Le corps municipal, dès qu’il eut connaissance, vers onze heures du matin, des deux assassinats, députa trois de ses membres munis de pleins pouvoirs, pour rétablir l’ordre. De forts détachements accompagnaient les officiers municipaux. Vers deux heures, la nouvelle se répandit qu’on avait jeté des pierres à la garde nationale. Le conseil municipal fit à l’instant proclamer la loi martiale sur la place de Grève, et suspendre le drapeau rouge à la principale fenêtre de l’Hôtel de Ville. À cinq heures trente minutes, au moment où le corps municipal se mettait en route pour le Champ-de-Mars, les trois conseillers, envoyés le matin sur le lieu du désordre, rentrèrent accompagnés d’une députation de douze personnes, prises parmi les pétitionnaires. Les explications, échangées de part et d’autre, donnèrent lieu à une nouvelle délibération du conseil. La première décision fut maintenue, et à six heures la municipalité se mit en marche avec le drapeau rouge, trois pièces de canon, et de nombreux détachements de la garde nationale.

Bailly, chef de la municipalité, se trouva alors dans une de ces situations solennelles et périlleuses, où un homme devient responsable aux yeux de tout un pays, aux yeux de la postérité, des actes irréfléchis ou coupables de la multitude passionnée qui l’entoure, qu’il connaît à peine et sur laquelle il n’a presque point d’action.

La garde nationale, à ces premières époques de la révolution, était fort difficile à conduire et à gouverner. Dans ses rangs, l’insubordination paraissait la règle ; l’obéissance hiérarchique, la très-rare exception. Ma réflexion semblera peut-être sévère : eh ! Messieurs, parcourez les écrits du temps, la Correspondance de Grimm, par exemple, et vous verrez, à la date de novembre 1790, un capitaine démissionnaire répondant à sa compagnie désolée : «Consolez-vous, mes camarades, je ne vous quitte pas ; seulement, je serai désormais simple fusilier. Si vous me voyez résolu à ne plus rester votre chef, c’est que je suis bien aise de commander à mon tour. »

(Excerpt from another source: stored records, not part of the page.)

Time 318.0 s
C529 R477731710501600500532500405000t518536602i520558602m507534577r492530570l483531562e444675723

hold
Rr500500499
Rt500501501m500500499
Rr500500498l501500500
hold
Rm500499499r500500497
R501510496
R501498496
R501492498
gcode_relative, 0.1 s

Il est permis, en outre, de supposer que la garde nationale de 1791 manquait, en présence des attroupements, de cette patience, de cette longanimité dont la troupe de ligne française a donné souvent de si parfaits modèles. Elle ne comprenait pas assez que, dans une grande ville, les rassemblements se composent, en majeure partie, de désœuvrés et de curieux.

Il était sept heures trente minutes quand le corps municipal arriva au champ de la fédération (Champ-de-Mars). Aussitôt, des individus placés sur les glacis crièrent : « A bas le drapeau rouge ! à bas les baïonnettes ! » et lancèrent des pierres. Il y eut même un coup de feu. On fit une décharge en l’air pour effrayer ; mais les cris reprirent bientôt ; des pierres furent lancées de nouveau ; alors seulement commença la fusillade meurtrière de la garde nationale.

Voilà, Messieurs, le déplorable événement du Champ-de-Mars, fidèlement analysé d’après la relation que Bailly en donna lui-même le 18 juillet à l’Assemblée constituante. Ce récit, dont personne assurément moins que moi n’attaquera la sincérité, offre des lacunes involontaires, mais très-graves. Je les signalerai lorsque la marche des événements nous conduira, à la suite de notre malheureux confrère, au tribunal révolutionnaire.